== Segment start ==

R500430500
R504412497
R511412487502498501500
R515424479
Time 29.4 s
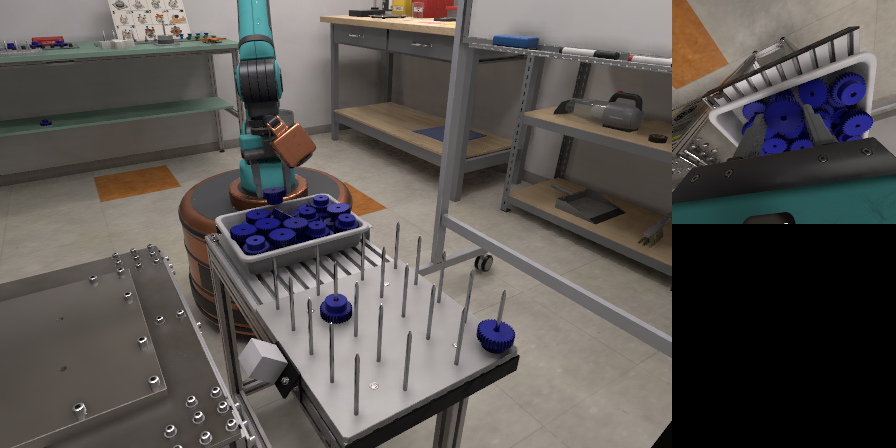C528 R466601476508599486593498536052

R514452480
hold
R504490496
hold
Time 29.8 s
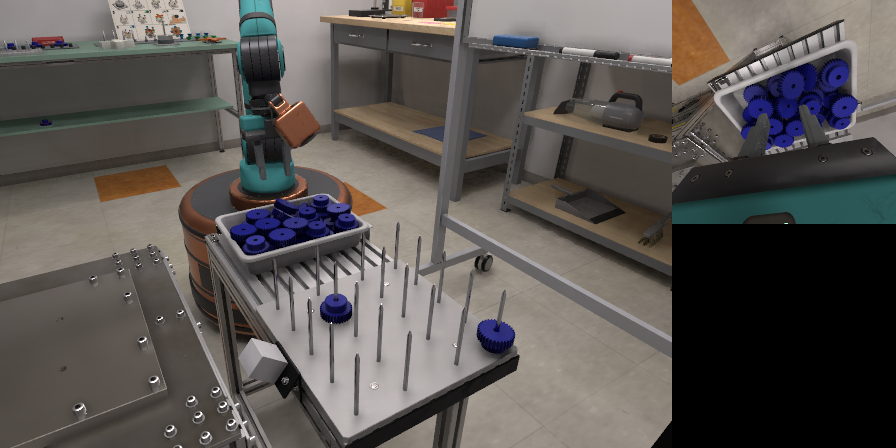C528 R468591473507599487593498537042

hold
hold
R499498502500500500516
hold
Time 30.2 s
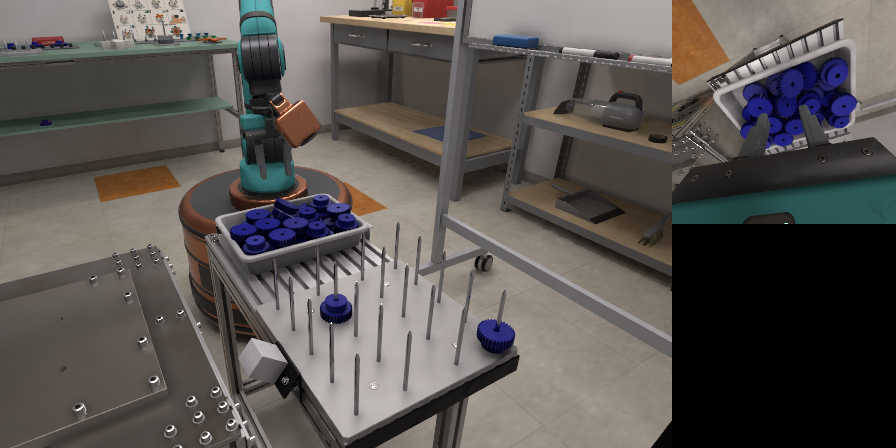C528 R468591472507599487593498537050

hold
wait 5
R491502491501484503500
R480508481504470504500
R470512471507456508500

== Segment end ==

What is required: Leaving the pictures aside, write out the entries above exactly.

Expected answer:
R500430500
R504412497
R511412487502498501500
R515424479
Time 29.4 s
C528 R466601476508599486593498536052

R514452480
hold
R504490496
hold
Time 29.8 s
C528 R468591473507599487593498537042

hold
hold
R499498502500500500516
hold
Time 30.2 s
C528 R468591472507599487593498537050

hold
wait 5
R491502491501484503500
R480508481504470504500
R470512471507456508500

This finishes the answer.